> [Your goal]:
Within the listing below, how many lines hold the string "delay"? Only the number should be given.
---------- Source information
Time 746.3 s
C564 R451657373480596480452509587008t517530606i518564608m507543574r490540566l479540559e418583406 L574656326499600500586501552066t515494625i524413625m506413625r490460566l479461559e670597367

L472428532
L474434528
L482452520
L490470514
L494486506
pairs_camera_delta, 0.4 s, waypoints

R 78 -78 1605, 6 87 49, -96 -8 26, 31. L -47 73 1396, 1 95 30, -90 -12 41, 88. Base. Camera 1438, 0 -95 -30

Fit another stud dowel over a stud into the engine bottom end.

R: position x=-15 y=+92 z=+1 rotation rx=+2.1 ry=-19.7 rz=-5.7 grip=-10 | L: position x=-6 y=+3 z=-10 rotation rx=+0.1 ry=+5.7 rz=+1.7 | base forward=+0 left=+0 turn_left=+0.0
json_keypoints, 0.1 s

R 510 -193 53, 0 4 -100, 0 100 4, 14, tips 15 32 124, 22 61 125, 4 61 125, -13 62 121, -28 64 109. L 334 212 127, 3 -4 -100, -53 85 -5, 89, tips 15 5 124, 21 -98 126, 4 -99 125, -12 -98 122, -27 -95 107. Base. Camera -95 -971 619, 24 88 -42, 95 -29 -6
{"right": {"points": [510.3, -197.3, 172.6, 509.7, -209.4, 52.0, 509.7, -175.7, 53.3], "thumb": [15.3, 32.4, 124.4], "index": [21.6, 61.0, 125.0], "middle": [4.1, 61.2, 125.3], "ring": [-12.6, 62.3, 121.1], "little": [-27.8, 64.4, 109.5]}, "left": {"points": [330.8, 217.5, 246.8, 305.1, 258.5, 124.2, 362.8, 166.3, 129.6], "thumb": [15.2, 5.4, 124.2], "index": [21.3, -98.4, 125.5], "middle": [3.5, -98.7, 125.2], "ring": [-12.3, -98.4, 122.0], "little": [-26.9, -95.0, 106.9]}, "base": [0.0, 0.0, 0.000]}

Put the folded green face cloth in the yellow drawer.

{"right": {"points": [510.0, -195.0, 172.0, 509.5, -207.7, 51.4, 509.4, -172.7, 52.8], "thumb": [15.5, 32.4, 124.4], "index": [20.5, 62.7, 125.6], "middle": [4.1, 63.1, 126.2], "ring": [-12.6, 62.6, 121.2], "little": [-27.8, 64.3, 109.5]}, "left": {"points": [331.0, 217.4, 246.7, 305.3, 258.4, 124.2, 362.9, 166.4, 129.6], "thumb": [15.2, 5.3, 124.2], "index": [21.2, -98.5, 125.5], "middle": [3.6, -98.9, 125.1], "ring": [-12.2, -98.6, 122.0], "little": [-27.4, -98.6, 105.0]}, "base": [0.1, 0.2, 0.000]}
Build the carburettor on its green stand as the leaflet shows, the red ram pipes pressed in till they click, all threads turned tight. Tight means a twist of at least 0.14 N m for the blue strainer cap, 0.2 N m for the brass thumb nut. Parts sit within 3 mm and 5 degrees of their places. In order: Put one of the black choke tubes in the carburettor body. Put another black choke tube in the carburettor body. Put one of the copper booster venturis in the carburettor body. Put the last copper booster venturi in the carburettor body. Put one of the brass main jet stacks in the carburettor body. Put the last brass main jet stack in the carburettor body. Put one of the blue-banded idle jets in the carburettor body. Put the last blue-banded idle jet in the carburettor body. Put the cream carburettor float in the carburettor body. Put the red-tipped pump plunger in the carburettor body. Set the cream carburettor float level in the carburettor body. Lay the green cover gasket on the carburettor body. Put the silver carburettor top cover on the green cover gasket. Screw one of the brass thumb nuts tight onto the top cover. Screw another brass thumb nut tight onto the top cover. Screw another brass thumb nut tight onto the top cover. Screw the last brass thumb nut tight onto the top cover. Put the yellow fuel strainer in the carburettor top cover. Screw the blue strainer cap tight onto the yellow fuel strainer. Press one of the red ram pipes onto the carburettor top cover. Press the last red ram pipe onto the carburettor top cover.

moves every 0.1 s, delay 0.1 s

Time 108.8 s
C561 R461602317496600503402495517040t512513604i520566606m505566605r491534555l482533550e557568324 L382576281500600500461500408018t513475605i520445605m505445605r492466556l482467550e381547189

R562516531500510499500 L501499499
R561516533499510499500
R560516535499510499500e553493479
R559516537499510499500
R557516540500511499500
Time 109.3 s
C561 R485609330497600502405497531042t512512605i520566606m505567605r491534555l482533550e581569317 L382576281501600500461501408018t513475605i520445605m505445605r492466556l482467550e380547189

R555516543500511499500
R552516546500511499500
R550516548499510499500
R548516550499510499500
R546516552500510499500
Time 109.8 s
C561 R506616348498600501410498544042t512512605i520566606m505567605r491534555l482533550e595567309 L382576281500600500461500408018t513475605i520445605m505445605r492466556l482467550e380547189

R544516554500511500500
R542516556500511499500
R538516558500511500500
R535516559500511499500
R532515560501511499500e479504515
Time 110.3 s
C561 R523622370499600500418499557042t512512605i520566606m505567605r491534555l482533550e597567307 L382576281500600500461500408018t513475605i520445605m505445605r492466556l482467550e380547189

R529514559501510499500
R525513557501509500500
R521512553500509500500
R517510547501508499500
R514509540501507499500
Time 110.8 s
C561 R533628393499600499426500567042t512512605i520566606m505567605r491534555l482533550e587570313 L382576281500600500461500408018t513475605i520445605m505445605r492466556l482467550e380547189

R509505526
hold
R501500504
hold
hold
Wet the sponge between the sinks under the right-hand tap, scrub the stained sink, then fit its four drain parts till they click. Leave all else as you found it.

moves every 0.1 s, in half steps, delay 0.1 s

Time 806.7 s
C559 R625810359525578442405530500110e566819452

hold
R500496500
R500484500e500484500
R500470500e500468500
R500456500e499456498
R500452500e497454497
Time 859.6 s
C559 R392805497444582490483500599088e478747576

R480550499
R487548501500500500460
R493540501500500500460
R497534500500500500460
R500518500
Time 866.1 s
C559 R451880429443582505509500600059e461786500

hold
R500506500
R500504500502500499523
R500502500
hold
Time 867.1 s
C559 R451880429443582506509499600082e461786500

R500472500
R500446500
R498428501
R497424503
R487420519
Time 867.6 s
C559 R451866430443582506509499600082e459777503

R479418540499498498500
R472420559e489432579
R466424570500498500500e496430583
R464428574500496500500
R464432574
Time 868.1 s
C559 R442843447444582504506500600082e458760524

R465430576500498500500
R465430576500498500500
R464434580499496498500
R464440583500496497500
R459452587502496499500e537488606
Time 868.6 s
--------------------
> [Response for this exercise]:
2